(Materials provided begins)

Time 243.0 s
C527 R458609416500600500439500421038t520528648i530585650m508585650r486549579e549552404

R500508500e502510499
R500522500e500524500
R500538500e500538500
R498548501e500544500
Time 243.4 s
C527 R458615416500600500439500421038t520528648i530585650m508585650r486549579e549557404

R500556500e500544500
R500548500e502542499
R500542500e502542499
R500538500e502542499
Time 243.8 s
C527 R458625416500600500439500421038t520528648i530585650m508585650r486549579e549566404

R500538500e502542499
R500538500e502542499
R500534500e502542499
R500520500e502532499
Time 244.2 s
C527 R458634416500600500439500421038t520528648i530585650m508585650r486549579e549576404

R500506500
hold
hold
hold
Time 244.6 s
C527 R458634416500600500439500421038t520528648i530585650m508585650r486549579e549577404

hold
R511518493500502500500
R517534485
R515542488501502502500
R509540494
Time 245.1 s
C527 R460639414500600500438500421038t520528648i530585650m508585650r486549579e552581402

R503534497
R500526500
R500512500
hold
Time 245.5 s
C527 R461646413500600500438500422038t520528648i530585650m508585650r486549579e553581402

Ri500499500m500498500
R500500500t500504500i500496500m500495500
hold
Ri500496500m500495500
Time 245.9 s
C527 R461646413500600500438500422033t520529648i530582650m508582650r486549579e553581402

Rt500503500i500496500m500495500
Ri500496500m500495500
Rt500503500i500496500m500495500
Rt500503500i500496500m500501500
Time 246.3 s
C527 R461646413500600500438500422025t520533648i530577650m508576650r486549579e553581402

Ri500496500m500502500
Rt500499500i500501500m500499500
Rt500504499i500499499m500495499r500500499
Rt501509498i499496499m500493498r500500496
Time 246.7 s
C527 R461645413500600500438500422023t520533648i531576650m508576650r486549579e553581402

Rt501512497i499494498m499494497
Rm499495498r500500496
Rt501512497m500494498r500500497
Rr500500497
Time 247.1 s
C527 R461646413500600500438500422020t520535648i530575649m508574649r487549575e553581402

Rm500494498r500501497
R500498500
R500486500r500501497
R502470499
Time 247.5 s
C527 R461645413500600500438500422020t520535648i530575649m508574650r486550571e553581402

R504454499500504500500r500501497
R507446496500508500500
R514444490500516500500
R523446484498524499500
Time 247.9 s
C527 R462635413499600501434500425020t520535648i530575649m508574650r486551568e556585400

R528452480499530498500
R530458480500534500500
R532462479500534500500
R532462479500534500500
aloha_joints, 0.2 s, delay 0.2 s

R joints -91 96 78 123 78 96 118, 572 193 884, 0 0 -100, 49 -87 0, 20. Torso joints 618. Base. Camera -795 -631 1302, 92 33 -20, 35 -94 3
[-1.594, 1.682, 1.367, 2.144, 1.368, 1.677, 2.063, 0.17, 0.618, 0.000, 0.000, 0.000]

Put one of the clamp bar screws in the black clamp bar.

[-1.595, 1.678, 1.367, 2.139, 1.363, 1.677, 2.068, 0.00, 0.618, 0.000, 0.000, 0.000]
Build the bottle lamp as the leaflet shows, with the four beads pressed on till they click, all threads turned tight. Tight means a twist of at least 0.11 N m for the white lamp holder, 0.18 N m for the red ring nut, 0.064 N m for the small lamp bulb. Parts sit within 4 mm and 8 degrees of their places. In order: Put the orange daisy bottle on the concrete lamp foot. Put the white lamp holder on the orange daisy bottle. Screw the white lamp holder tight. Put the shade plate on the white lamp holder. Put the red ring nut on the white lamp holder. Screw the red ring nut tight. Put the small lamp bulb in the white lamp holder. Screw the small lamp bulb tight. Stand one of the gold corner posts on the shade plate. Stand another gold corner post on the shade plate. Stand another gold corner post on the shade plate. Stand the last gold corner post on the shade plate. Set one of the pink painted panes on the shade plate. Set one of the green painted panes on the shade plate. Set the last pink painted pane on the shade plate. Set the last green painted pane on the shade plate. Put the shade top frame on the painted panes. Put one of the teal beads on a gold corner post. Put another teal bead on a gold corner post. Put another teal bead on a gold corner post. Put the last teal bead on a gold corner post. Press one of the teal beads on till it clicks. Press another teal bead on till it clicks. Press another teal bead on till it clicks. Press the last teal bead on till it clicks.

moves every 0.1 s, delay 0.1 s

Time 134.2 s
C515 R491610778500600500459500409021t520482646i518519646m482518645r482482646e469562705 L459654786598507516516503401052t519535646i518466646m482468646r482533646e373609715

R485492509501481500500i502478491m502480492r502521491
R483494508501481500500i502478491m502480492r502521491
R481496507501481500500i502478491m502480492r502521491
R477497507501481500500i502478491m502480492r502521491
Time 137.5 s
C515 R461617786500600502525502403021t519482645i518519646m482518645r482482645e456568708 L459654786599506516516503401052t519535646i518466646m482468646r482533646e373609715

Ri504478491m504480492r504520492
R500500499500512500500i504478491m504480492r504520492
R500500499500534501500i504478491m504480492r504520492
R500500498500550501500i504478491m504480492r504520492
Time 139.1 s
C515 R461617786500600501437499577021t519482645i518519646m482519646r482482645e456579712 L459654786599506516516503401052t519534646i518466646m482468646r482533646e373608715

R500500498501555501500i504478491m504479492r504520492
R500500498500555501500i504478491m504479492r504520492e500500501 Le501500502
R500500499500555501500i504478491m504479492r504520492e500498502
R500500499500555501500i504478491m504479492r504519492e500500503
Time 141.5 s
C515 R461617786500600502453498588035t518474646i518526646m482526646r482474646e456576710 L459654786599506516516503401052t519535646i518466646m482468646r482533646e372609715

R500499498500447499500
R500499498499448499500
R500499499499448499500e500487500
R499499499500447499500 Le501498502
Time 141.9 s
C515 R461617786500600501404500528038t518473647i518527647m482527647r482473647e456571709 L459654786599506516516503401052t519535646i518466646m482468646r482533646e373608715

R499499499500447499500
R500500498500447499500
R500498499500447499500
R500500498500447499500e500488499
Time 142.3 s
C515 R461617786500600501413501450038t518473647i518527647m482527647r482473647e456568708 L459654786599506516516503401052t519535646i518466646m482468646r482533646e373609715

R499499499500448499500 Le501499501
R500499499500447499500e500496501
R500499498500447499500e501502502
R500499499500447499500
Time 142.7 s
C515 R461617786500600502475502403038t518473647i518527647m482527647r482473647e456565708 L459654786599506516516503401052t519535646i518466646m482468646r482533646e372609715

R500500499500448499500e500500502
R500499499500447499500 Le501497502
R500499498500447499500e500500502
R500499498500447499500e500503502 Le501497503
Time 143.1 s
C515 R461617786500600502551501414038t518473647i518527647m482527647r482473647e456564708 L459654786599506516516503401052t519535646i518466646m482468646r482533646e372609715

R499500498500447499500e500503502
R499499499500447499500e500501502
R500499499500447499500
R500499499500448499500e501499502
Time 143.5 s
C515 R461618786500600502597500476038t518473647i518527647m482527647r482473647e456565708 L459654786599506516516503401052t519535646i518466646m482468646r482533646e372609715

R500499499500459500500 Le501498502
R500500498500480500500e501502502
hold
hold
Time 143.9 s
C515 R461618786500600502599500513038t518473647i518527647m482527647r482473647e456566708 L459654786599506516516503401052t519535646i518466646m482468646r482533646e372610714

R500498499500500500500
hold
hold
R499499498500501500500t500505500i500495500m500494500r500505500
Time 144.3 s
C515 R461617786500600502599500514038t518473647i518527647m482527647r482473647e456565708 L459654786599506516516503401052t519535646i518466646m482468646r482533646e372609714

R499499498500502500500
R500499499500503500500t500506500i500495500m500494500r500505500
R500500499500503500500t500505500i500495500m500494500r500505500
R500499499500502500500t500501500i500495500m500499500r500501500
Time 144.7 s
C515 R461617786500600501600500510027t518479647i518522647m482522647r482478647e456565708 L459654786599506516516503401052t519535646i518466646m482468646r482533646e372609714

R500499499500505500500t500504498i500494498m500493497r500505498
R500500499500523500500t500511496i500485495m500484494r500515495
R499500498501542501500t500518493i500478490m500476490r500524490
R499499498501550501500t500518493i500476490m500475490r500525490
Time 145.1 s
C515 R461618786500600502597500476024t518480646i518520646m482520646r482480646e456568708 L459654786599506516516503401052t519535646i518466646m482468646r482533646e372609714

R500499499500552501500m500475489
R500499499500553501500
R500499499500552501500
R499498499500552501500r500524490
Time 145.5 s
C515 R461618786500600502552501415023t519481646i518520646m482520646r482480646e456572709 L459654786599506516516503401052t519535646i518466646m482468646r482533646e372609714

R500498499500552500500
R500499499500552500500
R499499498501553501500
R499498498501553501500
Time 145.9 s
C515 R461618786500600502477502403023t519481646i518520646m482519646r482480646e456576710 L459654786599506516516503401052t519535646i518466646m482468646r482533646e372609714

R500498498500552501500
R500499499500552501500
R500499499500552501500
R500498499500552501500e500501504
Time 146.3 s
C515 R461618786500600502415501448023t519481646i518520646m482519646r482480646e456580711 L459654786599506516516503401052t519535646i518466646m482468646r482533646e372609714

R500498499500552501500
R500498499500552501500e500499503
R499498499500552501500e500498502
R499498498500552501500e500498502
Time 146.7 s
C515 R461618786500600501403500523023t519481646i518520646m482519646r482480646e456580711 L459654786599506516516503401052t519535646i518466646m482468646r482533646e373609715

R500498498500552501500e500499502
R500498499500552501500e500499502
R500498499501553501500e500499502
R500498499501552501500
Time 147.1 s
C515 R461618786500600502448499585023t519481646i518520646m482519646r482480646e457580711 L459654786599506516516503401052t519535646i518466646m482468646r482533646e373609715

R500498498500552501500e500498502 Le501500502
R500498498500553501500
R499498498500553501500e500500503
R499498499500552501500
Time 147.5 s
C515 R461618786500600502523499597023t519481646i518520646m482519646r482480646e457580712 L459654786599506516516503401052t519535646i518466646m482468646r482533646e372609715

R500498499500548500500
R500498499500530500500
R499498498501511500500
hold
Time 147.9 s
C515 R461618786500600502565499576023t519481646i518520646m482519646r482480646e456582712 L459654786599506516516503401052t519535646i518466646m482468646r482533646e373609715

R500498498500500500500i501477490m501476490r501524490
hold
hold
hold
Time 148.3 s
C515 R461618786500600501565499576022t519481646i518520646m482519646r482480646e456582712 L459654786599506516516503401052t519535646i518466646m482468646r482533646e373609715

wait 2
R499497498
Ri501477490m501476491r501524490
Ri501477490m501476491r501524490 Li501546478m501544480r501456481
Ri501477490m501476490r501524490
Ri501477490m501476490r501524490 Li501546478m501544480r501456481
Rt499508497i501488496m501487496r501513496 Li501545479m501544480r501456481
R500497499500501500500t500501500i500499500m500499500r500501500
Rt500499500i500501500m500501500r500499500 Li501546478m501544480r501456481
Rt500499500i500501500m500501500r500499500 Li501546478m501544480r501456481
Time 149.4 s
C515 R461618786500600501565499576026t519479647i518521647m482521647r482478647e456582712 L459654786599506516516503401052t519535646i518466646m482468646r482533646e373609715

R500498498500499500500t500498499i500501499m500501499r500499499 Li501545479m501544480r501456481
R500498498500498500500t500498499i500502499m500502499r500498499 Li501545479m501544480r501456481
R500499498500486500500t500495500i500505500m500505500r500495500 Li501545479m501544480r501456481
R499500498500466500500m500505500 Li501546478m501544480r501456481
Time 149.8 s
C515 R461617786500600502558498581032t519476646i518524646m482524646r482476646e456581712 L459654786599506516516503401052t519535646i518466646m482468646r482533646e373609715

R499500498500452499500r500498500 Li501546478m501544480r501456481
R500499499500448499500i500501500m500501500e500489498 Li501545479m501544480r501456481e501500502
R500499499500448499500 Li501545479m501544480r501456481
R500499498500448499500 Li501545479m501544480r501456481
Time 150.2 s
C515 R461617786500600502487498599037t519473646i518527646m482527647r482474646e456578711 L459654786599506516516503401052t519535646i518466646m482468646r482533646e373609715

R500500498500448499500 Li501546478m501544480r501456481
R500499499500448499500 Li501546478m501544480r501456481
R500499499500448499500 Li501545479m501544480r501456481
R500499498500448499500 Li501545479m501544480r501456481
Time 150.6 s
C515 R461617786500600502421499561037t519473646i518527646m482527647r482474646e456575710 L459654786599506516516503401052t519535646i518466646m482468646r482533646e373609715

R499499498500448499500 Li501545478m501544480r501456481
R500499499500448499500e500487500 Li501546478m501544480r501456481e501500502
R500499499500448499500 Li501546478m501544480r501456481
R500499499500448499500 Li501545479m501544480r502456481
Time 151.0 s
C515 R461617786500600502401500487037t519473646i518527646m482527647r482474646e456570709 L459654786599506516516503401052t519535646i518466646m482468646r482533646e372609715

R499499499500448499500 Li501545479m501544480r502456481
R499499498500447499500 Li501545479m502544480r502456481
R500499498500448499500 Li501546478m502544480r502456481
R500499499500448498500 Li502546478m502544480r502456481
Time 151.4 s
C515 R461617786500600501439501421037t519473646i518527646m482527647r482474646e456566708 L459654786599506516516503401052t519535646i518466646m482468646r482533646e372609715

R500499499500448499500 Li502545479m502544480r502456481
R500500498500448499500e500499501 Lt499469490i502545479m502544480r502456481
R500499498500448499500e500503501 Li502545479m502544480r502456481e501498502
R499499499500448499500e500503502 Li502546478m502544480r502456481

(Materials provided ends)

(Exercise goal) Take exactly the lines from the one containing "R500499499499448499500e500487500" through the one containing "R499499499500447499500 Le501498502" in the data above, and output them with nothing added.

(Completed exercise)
R500499499499448499500e500487500
R499499499500447499500 Le501498502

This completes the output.